Non-speech Manner Caption Accompanying Speech Caption
(drunken slurring): It’s a little late, isn’t it?
(WHISPERS) Don’t go!
(DISTORTED) Who do you think you are, Pilgrim?
(sobbing deeply): She’s dead! She’s dead…
(DISTANTLY) He’s in. Jake, can you hear me?
(SCORNFULLY) their deity.
(IN BELLA’S VOICE) Gran, I’d like you to meet…
(IN SILLY VOICE) And I’ll tell you what the first thing
(HEAVILY ACCENTED) Dr. Gopnik, I believe the results

Every speech caption could theoretically be accompanied by a manner caption, because everyone speaks with an accent. “An accent is a way of pronouncing a language. It is therefore impossible to speak without an accent” (Linguist List). But just because someone speaks with an accent doesn’t mean that accent should be named in the captions. Rather than riddle a caption track with parenthetical references to the manner in which every word is pronounced, the captioner must decide when manner of speaking is significant within the context of the narrative.

Typically, the non-speech manner caption will carry all or nearly all of the responsibility for informing caption readers about the manner in which words are pronounced. That’s because speech captions will most likely follow conventions of standard English, with some allowance for informal forms that are characteristic of speech (g-dropping, contractions and reductions [“gonna”], vocalized pauses and exclamations [“like,” “hmmm,” “um,” “ohhh”], types of aphaeresis [’bout, ’cause]). Experienced caption readers read captions quickly in part because they are intimately familiar with the standard conventions of English orthography, grammar, syntax, style, etc.

Speech captions are readable and accessible to the extent that they reflect standard or conventional forms, especially well-worn linguistic conventions of spelling, punctuation, grammar, syntax, etc. Captions that approximate or reflect standard forms — i.e. captioned speech that is written in standard English — will be more accessible and easier to read than captions that endeavor — e.g. through unusual or nonstandard spellings – to display phonetically or typographically how that speech sounds. Non-standard spellings are almost never used in closed captioning.

But standard written English — and here’s what I’ve been working up to — tends to squeeze out so much of the linguistic variation that distinguishes one speaker from another: gender, dialect, age, pitch, intonation, quality, timbre, reverberation, speed, etc. Sylvie Dubois & Barbara H. Horvath (2002), in “Sounding Cajun: The Rhetorical Use of Dialect in Speech and Writing,” suggest that writing homogenizes speech:

People can often use their conscious or unconscious knowledge of dialectal variation to achieve some rhetorical effect: friendliness, humor, earthiness, honesty, nostalgia, and a host of other possibilities. But in writing, standardization imposes a special problem for using linguistic variation rhetorically.

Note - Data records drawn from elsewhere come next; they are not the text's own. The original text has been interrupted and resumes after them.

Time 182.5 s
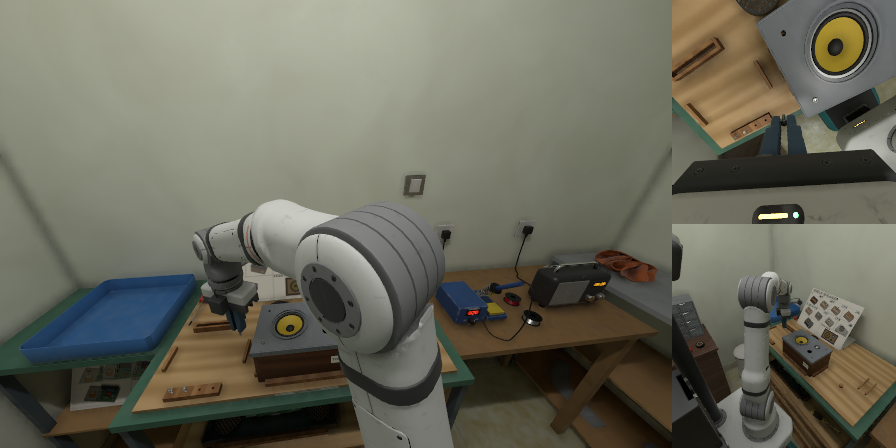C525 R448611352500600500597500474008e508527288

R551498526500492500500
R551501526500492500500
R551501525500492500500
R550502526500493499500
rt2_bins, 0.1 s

Written languages homogenize much of the linguistic variation that identifies a speaker’s background, and if writers want readers to know a narrator’s or a character’s social and geographic background, they either have to state it explicitly or break the rules — primarily, but certainly not exclusively, the spelling rules. (Dubois & Horvath 2002: 264)

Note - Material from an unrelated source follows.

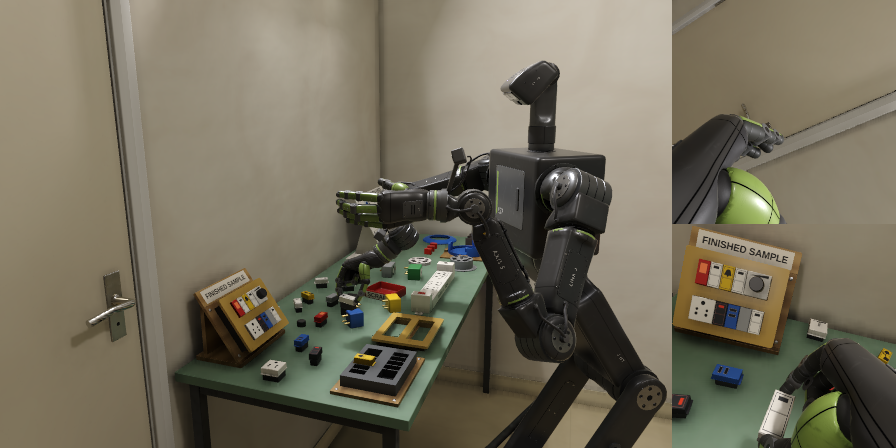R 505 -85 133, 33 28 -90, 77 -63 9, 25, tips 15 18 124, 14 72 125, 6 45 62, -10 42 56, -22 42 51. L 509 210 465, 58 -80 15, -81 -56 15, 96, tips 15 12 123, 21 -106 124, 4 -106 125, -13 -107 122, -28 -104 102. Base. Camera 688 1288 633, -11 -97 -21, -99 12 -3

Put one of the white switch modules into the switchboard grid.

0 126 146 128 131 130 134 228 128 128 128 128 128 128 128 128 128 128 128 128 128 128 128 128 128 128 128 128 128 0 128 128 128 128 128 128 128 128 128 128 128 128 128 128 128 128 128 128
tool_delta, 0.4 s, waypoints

Violating spelling rules rarely happens in closed captioned speech. Even informal forms of speech (’cause, gonna) follow well-known conventions when written down. As a result, writing tends to homogenize speech. Every speaker tends to “sound” the same in writing, unless the transcriber “breaks the rules.” But breaking the rules can slow readers down, making texts less accessible by introducing unfamiliar spellings or new variants that take longer to process. Nonstandard spellings may also lead readers to assume the speaker is “rustic” (p. 265), which may or may not be warranted. Within this context, the non-speech manner caption — e.g. “(drunken slurring)” — makes sense as a solution to the problem of putting into writing how words sound or are pronounced. But the manner caption carries a heavy burden, rarely getting help from the speech captions associated with it (because speech is almost always captioned in standard English using formal spellings and punctuation).

Drunk speech (like all captioned speech) will almost always look completely sober when captioned, because captioned speech, regardless of accent or manner, is almost always formal and sober in its approximation of standard written English. Remove the non-speech manner caption and try to guess which speech captions go with which manner of speaking. You might get some help from an exclamation point (is that sobbing? or perhaps yelling?) or multiple ellipses close together (which might indicate halting, drunk speech). But to a large extent, speech captions do not betray the manner in which words are uttered. The non-speech manner caption alone does that. Tearful speech rarely looks tearful when captioned. Slowed speech doesn’t look slowed down in the captions. Distorted speech looks exactly like the perfectly formed (undistorted) speech captions that surround it.

1. Drunk speech

In captioning, there’s usually only one difference between drunk speech and sober speech: A parenthetical non-speech caption (e.g. [drunken slurring]) that precedes the first drunk speech caption. In a scene from It’s Always Sunny in Philadelphia (Season 4, Episode 4 : “Mac’s Banging the Waitress,” 2008), Charlie is slurring his words because he’s very drunk. (Warning: The clip may be offensive to some viewers.)

The non-speech manner caption tells us that he is “drunken[ly] slurring” his words, but the words themselves appear to be quite sober. There’s a hesitation or two (marked by ellipses) and a repetition of “my” and “we.” Otherwise, the speech resembles any other speech captions — drunk or sober — we’re likely to encounter, perhaps with just a bit more marked hesitation. I don’t see any significant differences between Mac’s sober speech captions and Charlie’s drunk speech captions. The slurring is carried entirely on the back of the manner caption. Indeed, every speech caption, regardless of manner, accent, or level of emotion, tends to look the same. Put another way, Charlie’s drunk speech captions could also be recited sober. There’s nothing inherently sotty about the way his speech is captioned. The drunkenness comes from the manner caption that introduces his speech.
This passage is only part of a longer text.